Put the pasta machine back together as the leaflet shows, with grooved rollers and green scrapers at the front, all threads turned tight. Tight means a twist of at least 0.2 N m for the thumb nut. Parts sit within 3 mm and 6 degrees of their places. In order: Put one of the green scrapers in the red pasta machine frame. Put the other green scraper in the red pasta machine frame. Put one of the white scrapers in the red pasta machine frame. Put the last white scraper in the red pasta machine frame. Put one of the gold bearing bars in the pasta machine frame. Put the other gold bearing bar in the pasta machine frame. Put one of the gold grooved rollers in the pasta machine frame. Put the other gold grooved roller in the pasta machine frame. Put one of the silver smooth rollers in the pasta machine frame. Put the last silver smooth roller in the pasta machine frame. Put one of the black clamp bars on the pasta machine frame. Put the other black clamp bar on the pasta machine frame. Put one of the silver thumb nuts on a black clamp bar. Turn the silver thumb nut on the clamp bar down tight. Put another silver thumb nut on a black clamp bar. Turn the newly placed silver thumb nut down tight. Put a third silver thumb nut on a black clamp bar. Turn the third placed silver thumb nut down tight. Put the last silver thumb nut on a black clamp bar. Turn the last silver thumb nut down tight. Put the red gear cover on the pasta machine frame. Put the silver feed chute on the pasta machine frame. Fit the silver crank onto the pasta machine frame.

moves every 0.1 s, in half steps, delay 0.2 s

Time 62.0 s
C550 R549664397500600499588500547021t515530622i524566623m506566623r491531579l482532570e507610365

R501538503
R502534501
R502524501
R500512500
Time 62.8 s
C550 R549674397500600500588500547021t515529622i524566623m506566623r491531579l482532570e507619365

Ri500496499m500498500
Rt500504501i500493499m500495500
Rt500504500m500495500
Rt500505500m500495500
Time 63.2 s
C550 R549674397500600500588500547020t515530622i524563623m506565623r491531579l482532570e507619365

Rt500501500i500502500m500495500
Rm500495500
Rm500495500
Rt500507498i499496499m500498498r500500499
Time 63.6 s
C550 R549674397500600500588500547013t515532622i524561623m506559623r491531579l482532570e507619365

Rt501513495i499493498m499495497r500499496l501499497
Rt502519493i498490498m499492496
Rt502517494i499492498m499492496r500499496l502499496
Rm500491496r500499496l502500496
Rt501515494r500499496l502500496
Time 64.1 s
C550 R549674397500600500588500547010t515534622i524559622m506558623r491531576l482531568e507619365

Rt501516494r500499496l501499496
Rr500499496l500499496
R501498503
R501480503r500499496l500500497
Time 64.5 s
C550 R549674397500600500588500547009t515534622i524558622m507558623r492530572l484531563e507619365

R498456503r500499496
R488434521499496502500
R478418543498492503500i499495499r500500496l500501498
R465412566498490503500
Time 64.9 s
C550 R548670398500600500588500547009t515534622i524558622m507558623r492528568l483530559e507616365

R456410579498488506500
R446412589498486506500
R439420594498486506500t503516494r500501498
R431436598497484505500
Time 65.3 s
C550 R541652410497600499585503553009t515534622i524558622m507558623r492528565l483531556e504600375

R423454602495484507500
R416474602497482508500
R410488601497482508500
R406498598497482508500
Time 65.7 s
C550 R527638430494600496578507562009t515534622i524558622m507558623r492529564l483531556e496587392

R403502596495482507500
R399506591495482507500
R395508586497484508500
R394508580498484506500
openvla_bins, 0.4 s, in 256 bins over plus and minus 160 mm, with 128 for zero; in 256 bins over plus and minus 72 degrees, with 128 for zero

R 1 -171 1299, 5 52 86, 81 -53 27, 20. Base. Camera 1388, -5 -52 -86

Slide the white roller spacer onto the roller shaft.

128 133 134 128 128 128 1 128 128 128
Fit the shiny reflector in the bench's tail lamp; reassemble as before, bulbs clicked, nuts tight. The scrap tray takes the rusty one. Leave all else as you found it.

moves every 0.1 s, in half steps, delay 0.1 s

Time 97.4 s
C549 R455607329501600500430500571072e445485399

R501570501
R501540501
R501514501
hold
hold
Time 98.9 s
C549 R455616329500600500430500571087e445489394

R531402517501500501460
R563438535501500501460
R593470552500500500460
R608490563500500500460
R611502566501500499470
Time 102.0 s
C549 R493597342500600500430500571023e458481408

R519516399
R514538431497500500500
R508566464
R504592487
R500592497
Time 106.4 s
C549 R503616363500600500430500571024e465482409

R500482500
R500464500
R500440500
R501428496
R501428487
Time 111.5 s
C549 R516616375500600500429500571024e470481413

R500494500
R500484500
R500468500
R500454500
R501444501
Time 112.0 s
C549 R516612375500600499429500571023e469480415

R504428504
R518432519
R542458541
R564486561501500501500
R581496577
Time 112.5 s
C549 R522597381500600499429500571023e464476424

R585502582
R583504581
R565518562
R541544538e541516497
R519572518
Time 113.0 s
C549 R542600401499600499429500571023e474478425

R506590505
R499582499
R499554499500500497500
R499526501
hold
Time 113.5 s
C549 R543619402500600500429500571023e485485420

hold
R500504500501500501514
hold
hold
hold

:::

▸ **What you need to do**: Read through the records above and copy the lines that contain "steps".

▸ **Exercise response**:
moves every 0.1 s, in half steps, delay 0.2 s
moves every 0.1 s, in half steps, delay 0.1 s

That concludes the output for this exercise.